1967. Lo scià di Persia Reza Pahlevi e la moglie Farah Diba atterrano a Berlino Ovest. Durante la parata d’onore nel centro della città scoppiano violenti scontri tra sostenitori dello scià, polizia e manifestanti che lasciano sull’asfalto più di una vittima. E che daranno il via a una scia di sangue lunga più di dieci anni. Inizia così “Der Baader-Meinhof Komplex”, il film di Uli Edel che, pur fuori concorso, ha dato una scossa a un Festival del Cinema di Roma finora un po’ “sonnacchioso”.
Un film che ci fa ricordare che negli anni Sessanta e Settanta il terrorismo non c’è stato solo da noi. Tutta l’Europa, sulla spinta del lato negativo del ’68, bruciava di fermenti di colori diversi. La Germania, Berlino Ovest, ebbero la Raf. La Rote Armee Fraktion. In pratica le Brigate Rosse in chiave teutonica. In questo panorama, l’unione esplosiva tra l’intellettuale Ulrike Meinhof e lo sbandato Andreas Baader innesca una spirale di violenza che durerà per più di dieci anni, dietro il paravento della guerriglia internazionalista all’”imperialismo” di stampo americano.

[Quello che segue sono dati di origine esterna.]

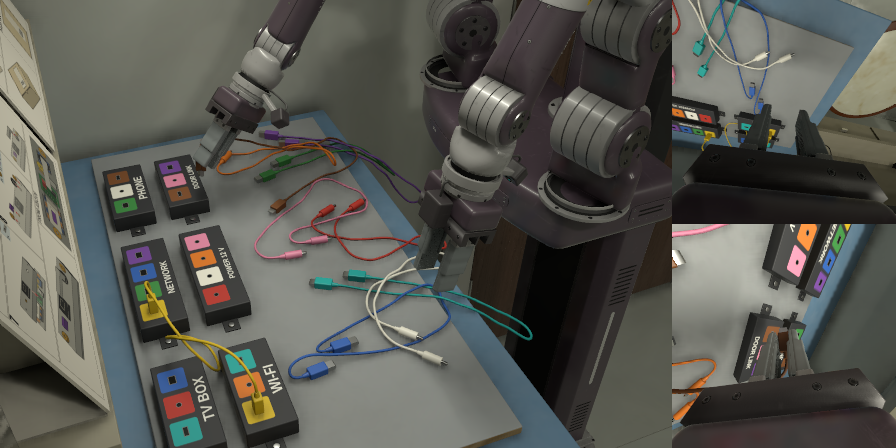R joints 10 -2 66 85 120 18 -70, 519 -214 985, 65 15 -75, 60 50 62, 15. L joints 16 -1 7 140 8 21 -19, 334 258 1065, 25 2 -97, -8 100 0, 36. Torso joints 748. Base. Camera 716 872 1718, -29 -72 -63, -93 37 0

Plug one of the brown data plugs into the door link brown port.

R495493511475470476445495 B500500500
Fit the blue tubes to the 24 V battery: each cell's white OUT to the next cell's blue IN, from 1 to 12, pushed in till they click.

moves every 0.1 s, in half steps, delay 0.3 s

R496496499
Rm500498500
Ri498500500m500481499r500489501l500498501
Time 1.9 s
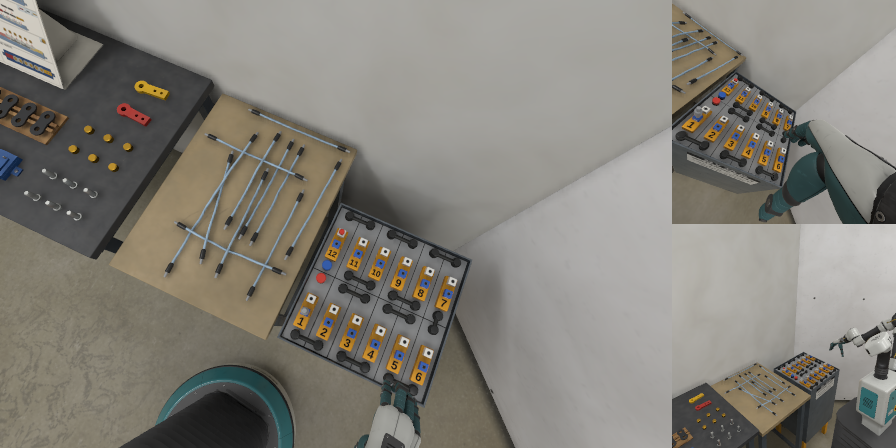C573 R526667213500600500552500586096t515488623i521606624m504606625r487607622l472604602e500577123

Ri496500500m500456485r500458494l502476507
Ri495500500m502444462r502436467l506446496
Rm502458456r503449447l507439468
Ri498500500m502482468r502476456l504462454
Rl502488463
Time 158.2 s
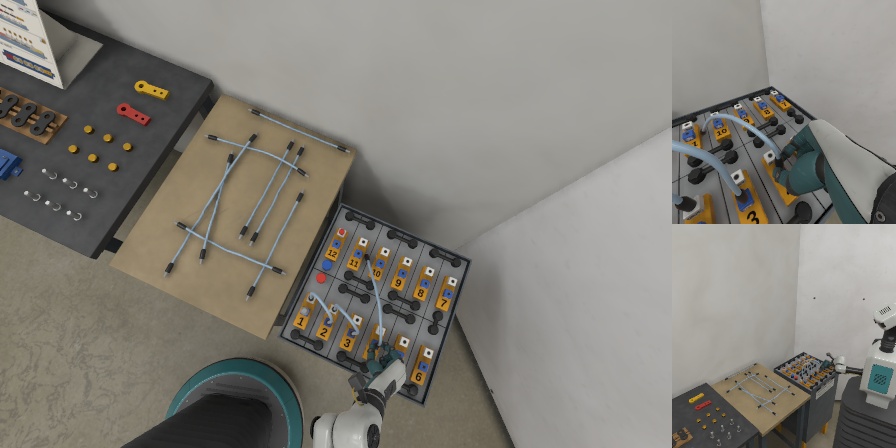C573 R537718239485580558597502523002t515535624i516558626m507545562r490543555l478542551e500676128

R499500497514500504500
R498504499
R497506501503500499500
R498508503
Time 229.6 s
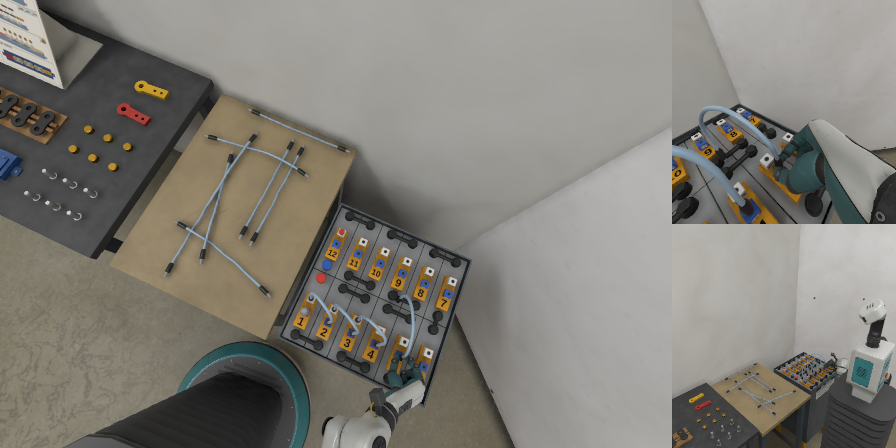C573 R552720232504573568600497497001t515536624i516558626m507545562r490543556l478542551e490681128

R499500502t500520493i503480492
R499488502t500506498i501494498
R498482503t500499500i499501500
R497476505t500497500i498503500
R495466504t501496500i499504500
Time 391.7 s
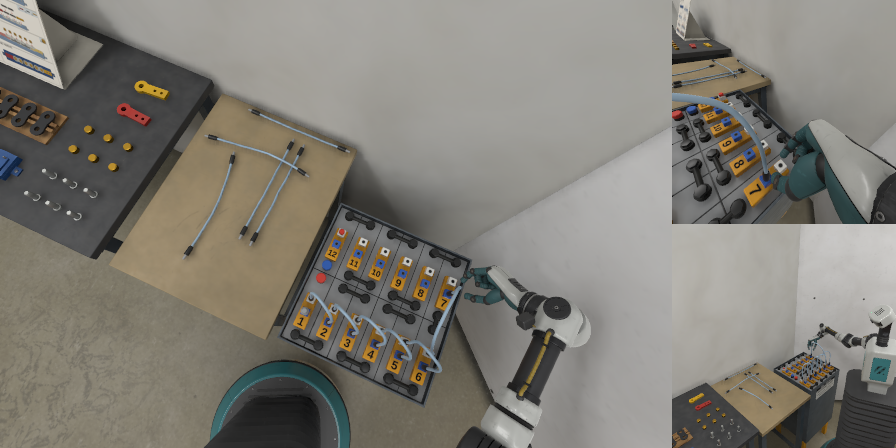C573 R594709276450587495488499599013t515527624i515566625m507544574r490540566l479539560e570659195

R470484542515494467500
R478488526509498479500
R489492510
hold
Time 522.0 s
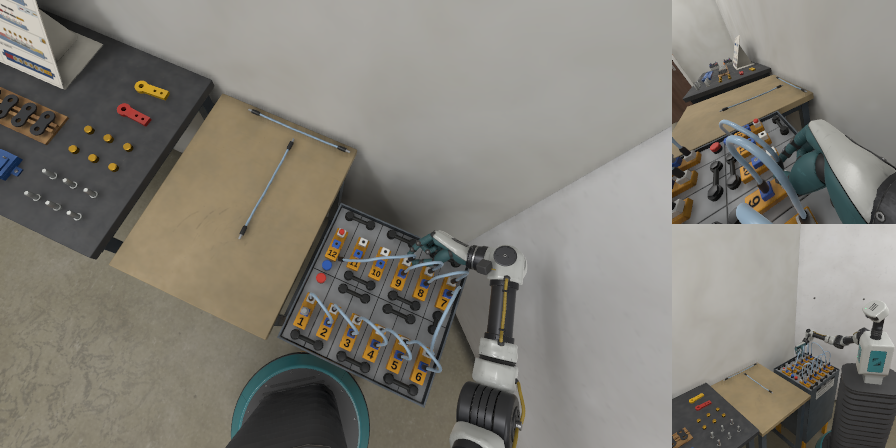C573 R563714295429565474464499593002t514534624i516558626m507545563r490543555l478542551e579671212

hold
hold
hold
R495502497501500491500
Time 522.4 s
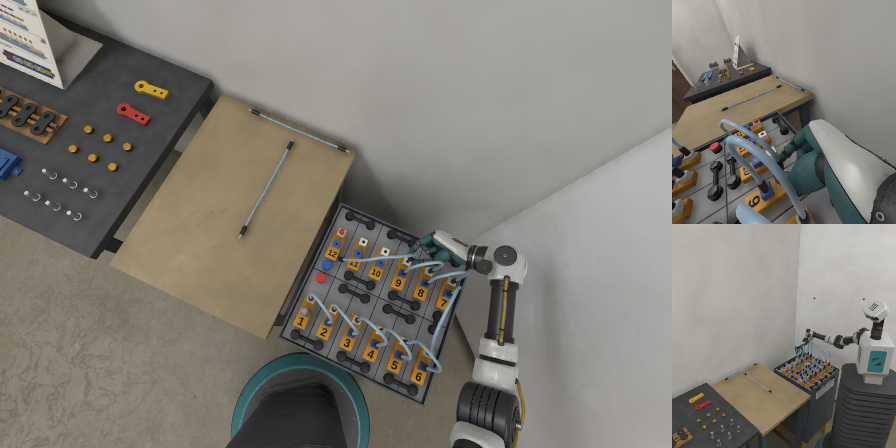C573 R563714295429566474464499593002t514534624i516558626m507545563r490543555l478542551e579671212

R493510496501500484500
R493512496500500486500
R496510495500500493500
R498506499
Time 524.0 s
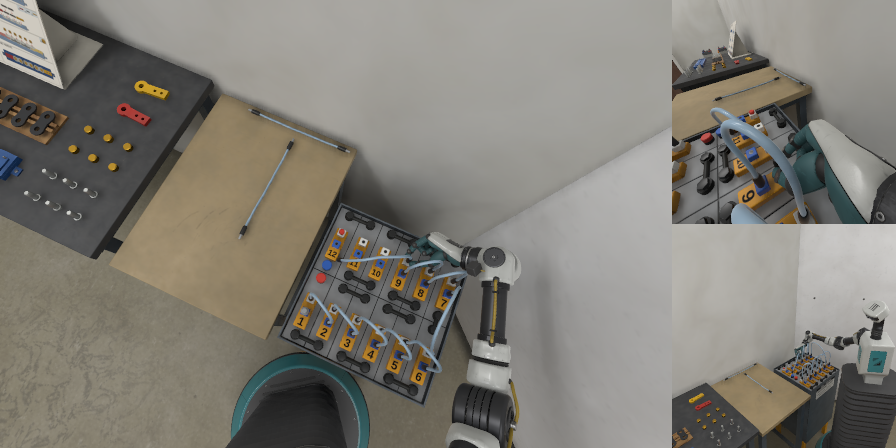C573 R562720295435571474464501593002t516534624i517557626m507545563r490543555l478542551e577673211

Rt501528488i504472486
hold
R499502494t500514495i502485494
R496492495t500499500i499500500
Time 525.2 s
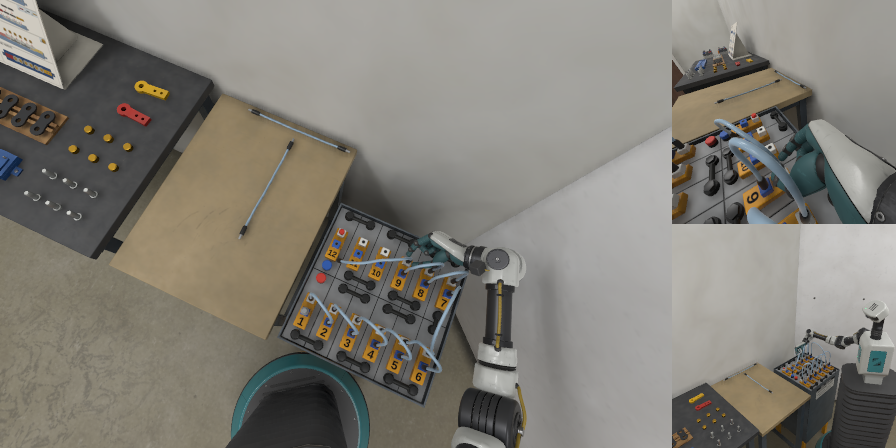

Pellicole e fiction su quel periodo, in Germania come nel resto d’Europa, ne sono state realizzate molte. Eppure il film di Edel riesce a mettere a fuoco un aspetto spesso trascurato, forse perché particolarmente inquietante: il fatto che l’ondata criminale non subisce un arresto quando vengono catturati e processati i primi fondatori del movimento. Al contrario, come dice il commissario che si occupa delle indagini sul loro conto (uno splendido Bruno Ganz) riescono a coinvolgere le masse perché creano un “mito”. Il mito dell’eroe contro il sistema, che arriva ad uccidersi pur di non cadere nelle mani del “nemico”. Un mito che crea una seconda, una terza generazione di terroristi che cercano di emulare le gesta dei primi. E che può portare a conseguenze terrificanti, dal momento che è un processo che in teoria può non fermarsi mai.
Se c’è una cosa che i tedeschi sanno fare benissimo è essere impietosi verso loro stessi. Provare per credere: andate a vedere ciò che resta di un campo di concentramento o il Museo dell’Olocausto di Berlino. C’è una spietatezza assoluta, quasi tribale, nel mettere a nudo le proprie macchie e le proprie colpe. E se da una parte si vergognano, hanno pudore a parlare dei propri errori, trovano nei gesti formali e nelle espressioni artistiche una capacità unica di rappresentare i propri errori (o forse sarebbe meglio chiamarli orrori). Senza pretese di assoluzione.
In Germania (e non solo) “Der Baader-Meinhof Komplex” è stato messo sotto processo, proprio in conseguenza di questa realistica rappresentazione della capacità di coinvolgimento da parte del mito della RAF, dal momento che il messaggio potrebbe essere interpretato in modo distorto e innescare nuovi disordini. Eppure resta la sensazione che questo film farebbe bene alle coscienze di molti, se adeguatamente introdotto e spiegato. Proprio per mettere in guardia contro un pericolo che, ci piaccia o no, è sempre dietro l’angolo.